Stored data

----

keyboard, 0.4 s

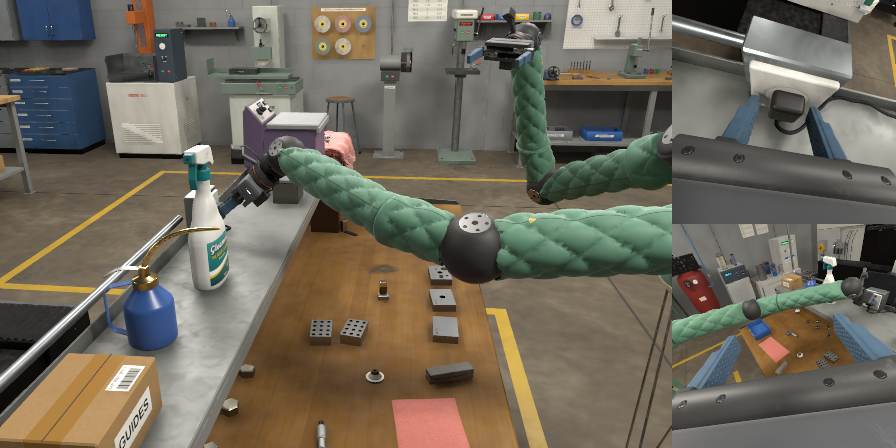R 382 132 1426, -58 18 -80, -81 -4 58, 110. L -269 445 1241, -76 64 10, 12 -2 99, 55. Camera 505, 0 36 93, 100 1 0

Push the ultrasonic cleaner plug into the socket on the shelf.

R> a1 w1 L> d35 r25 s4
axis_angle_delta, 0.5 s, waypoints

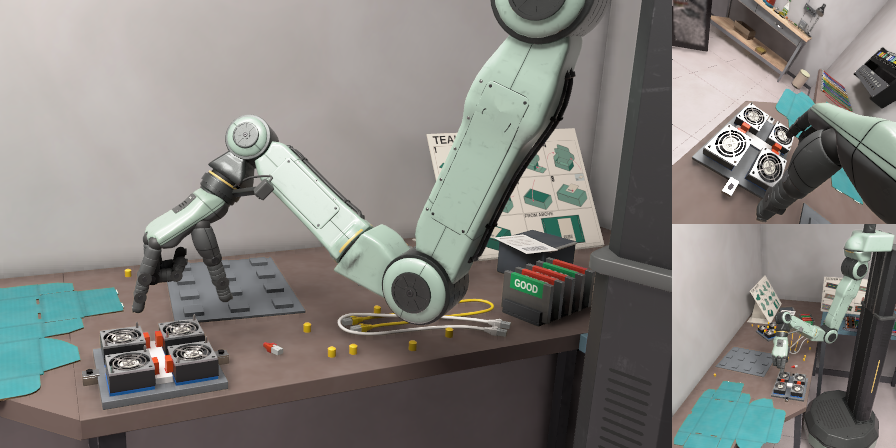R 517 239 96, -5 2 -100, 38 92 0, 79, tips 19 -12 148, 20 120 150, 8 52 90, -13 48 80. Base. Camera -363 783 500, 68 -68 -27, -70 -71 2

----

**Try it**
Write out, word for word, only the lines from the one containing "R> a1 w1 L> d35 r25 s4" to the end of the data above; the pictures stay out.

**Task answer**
R> a1 w1 L> d35 r25 s4
axis_angle_delta, 0.5 s, waypoints

R 517 239 96, -5 2 -100, 38 92 0, 79, tips 19 -12 148, 20 120 150, 8 52 90, -13 48 80. Base. Camera -363 783 500, 68 -68 -27, -70 -71 2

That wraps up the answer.